A furniture trader deals in only two items- chairs and tables. He has ₹50000 to invest and a space to store atmost 35 items. A chair costs him ₹1000 and a table costs him ₹2000. The trader earns a profit of ₹150 and ₹250 on a chair and a table, respectively. Formulate the above problem as an L.P.P. to maximise the profit and solve it graphically.

Maximum Profit: ₹6750, by buying 20 chairs and 15 tables.

The correct answer is Option (3) → Maximum Profit: ₹6750, by buying 20 chairs and 15 tables.
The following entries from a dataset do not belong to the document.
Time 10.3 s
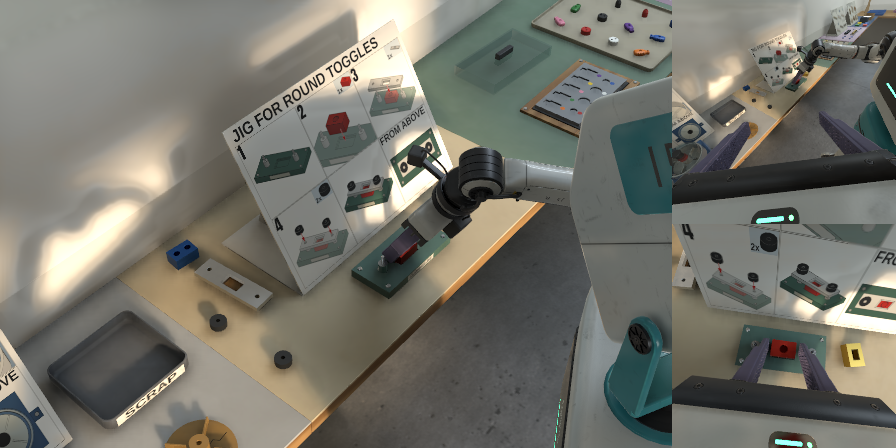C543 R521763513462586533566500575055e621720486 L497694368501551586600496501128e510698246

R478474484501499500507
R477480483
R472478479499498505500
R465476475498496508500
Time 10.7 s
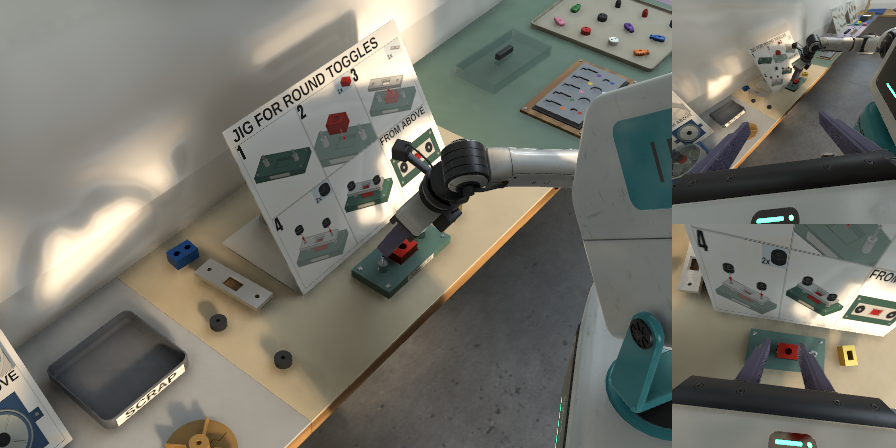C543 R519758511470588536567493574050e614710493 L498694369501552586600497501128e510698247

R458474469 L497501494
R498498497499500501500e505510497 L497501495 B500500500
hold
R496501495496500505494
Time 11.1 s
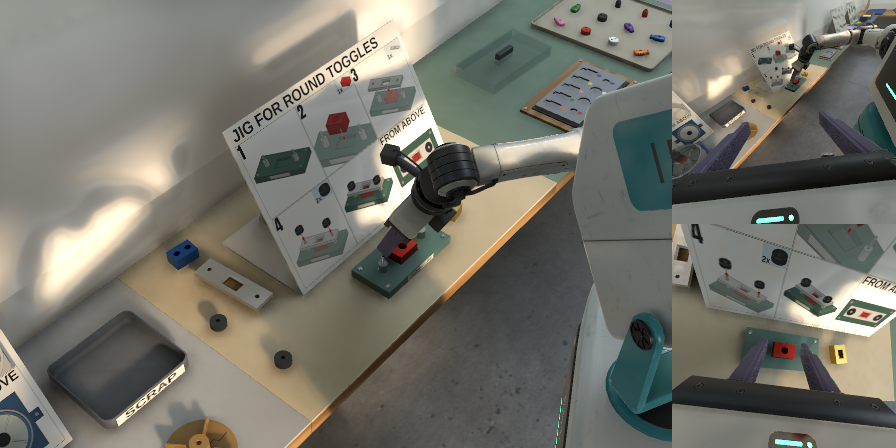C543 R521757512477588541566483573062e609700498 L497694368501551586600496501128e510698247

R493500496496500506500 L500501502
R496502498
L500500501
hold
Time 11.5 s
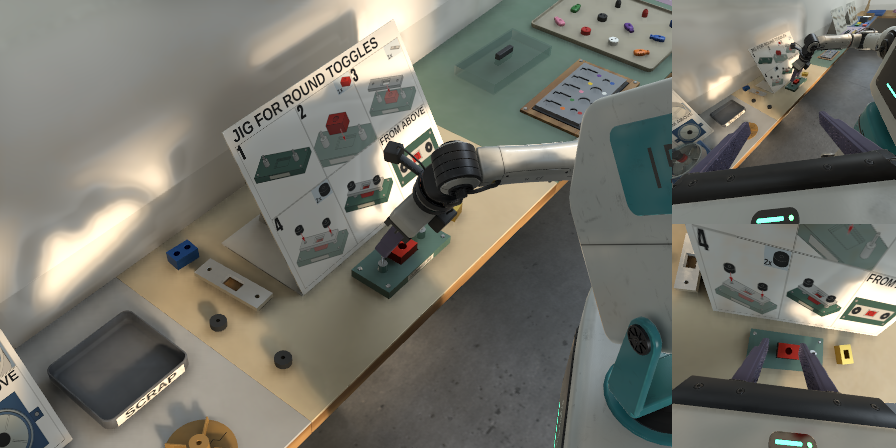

Let x be the number of chairs and y be the number of tables that the dealer buys and sells. The profit on a chair is ₹150 and the profit on a table is ₹250. So, total profit $P = 150x + 250y$. Hence, the problem can be formulated as an L.P.P. as follows:

Maximise $P = 150x + 250y$ subject to the constraints

$x + y ≤35$ (storage constraint)

$1000x + 2000y ≤ 50000$

i.e. $x+2y≤50$ (investment constraint)

$x ≥ 0, y ≥ 0$ (non-negativity constraints)

Draw the lines $x+y=35$ and $x + 2y = 50$; shade the region satisfied by the given inequalities. The shaded portion shows the feasible region which is bounded. The point of intersection of the lines $x + y = 35$ and $x + 2y = 50$ is B(20, 15).

The four corner points of the feasible region OABC are O(0, 0), A(35, 0), B(20, 15) and C(0, 25).

At $(0, 0), P = 150 × 0 + 250 × 0 = 0$

At $A(35, 0), P = 150 × 35+ 250 × 0 = 5250$

At $B(20, 15), P = 150 × 20 + 250 × 15 = 6750$.

At $C(0, 25), P = 150 × 0 + 250 × 25 = 6250$.

We find that P is maximum at B(20, 15) and maximum value of P = 6750.

Hence, the dealer gets maximum profit of ₹6750 when he buys and sells 20 chairs and 15 tables.